When Intel introduced Core 2 Duo, performance per clock in many cases doubled, on the same socket and process node. I'm unaware of a precedent for that, at least in recent history.
Then Intel a couple of years later rolled out Nehalem, with an integrated memory controller and hyperthreading, cementing their advantage in the server market. AMD has been playing catch up ever since.
If Intel's chips were half the performance today, AMD would be winning; though not by quite as much.
>Then Intel a couple of years later rolled out Nehalem, with an integrated memory controller and hyperthreading, cementing their advantage in the server market. AMD has been playing catch up ever since.
Before intel essentially copied HT from AMD with their QPI, (I believe that Nehalems were the first QPI xeons) AMD servers nearly always came in dramatically lower power than the FBDIMM using Xeon-based servers.
Also note, in the early days of hyperthreading, it was a great way to run your two active processes on one core, while your second was idle. My understanding is that even now, in the best case, it's not a particularly huge boost.
I mean,yeah; between the release of the QPI xeons and now, for most things, intel has had the superior chip. But before QPI? man, if you paid for your own power, AMD was dramatically superior for high-ram applications.
Hyperthreading is better now. They even had to add another instruction to fix some of the issues. Plus a lot of work on the scheduler. Not worth disabling now!
It's interesting to wonder if Intel went down the P4 path knowing AMD would follow them into oblivion. For years after Intel turned the ship around, AMD continued selling hot power hungry chips (now with 900 watts of power!).
Until very recently, AMD basically conceded the entire mobile market to Intel, which it turns out is also a profitable market to dominate.

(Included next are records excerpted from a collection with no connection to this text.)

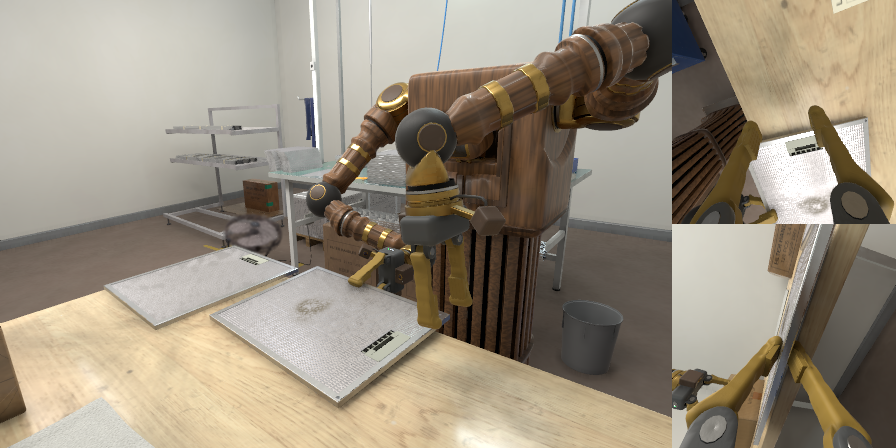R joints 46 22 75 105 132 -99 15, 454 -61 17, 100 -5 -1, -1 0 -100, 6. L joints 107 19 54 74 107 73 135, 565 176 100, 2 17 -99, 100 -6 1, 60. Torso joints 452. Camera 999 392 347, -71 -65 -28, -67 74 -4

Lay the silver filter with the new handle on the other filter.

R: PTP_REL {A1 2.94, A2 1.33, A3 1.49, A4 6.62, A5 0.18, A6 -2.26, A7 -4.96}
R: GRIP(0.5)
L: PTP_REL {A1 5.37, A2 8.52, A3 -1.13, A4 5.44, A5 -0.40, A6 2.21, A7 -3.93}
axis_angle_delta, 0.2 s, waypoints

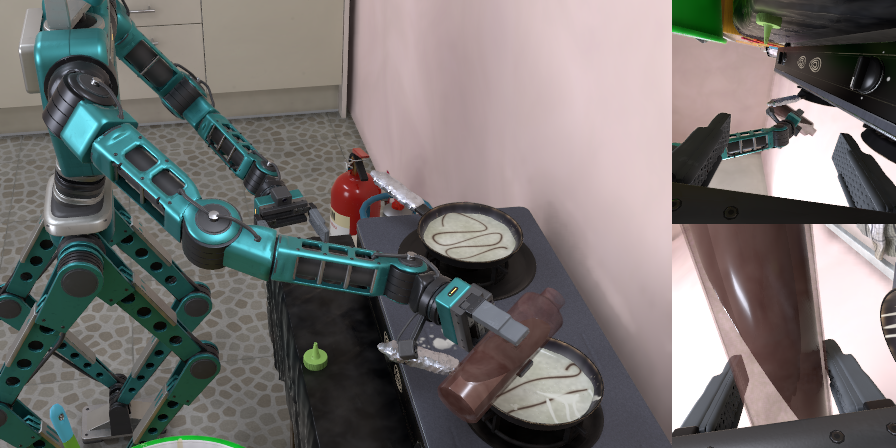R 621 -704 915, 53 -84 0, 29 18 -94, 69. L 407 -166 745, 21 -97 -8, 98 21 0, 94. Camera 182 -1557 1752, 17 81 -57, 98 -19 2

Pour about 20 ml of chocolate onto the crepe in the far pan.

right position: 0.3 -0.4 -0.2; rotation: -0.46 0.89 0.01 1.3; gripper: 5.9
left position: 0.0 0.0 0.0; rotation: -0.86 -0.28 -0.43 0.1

The big one is they fell behind on process technology. AMD (now Global Foundries)'s fab operations are at this point a full process node behind what Intel is doing. So as they release their bleeding-edge 32nm parts, Intel has long since worked out the kinks and is selling 32nm CPUs at budget prices. And simultaneously Intel is selling better-performing 22nm parts into the high end at much better margins.
During the Athlon/Opteron days, the silicon capabilities were much closer (does everyone remember the "paper launches" of various PIII speed bins, and of course the recall when they pushed a little too far?).

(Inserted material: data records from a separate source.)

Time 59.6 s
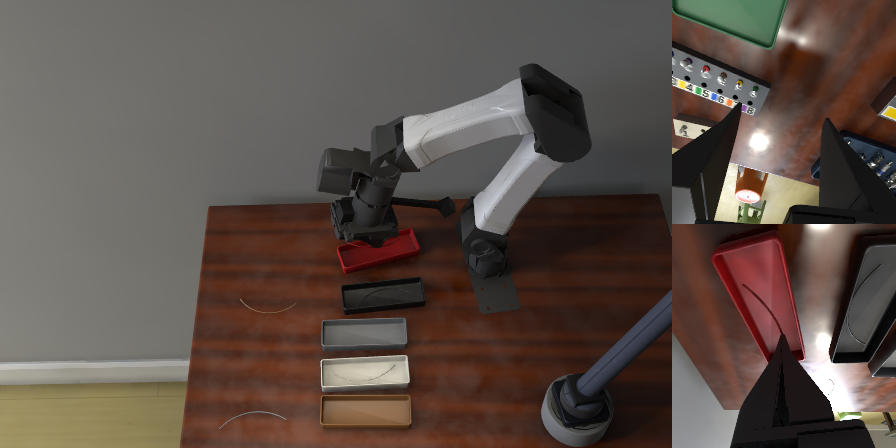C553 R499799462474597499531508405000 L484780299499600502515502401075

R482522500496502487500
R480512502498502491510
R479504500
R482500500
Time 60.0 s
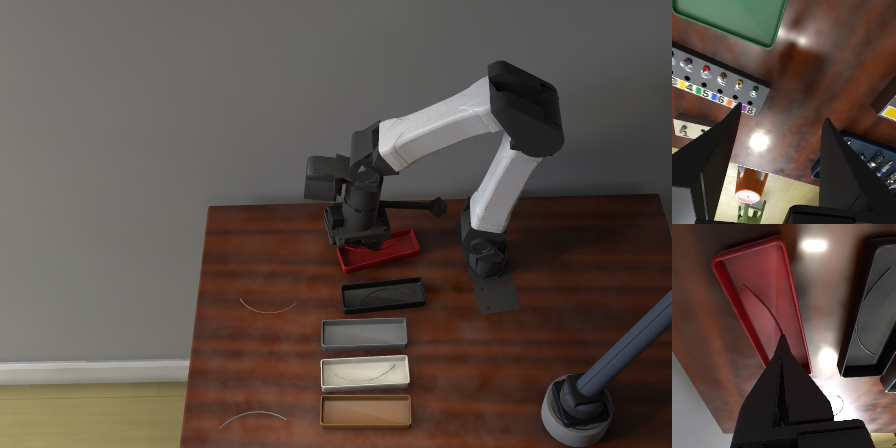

At the time ATI was 1/2 AMD's market cap. Too much of their capital got tied up in the acquisition and R&D fell off.
The overall vision is still very, very compelling (integrated FP co-processing). At the time, AMD figured it could beat Intel to the punch by buying one of the best FP companies out there. Instead they both(AMD/ATI)fell behind as merging the two companies took far more time, attention and capital than was originally anticipated.

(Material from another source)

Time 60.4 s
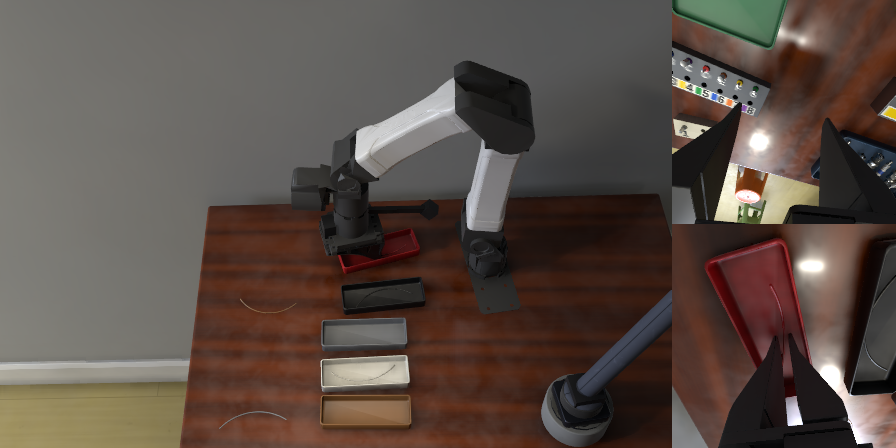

I'm not convinced. The AMD product line fell into a ravine very soon after the acquisition -- CPU design has a half a decade of lead time, so their problems predated ATi.
I think AMD success is simply better viewed as Intel stumbling. The P4/Itanium split product lines were designs defined more by marketing and ideal market segmentation than they were by engineering, and they both also had some really bad design decisions. This caused Intel to fall from their technology leadership position for ~5 years, during which AMD produced steady, if slow, improvement, eventually overtaking Intel. After Intel got it's act back together, AMD hasn't been able to catch a break.
At this point, it just comes down to Intel spending more in R&D (http://newsroom.intel.com/community/intel_newsroom/blog/2011...) than AMD makes in revenue (http://www.anandtech.com/show/5465/amd-q411-fy-2011-earnings...) means Intel is at this point just throwing money at rapid release fabrication tech combined with their tick tock being so effective (they had to be after getting wasted with the Pentium 4 stagnation). Even if AMD didn't blow tons of market cap on buying up ATI, they would still be looking at Intel just being an order of magnitude larger than them outright. They struck gold with the Athlon 64 line and that is the only reason they ever overtook Intel, which like other commentors mentioned, was because of Intels own hubris.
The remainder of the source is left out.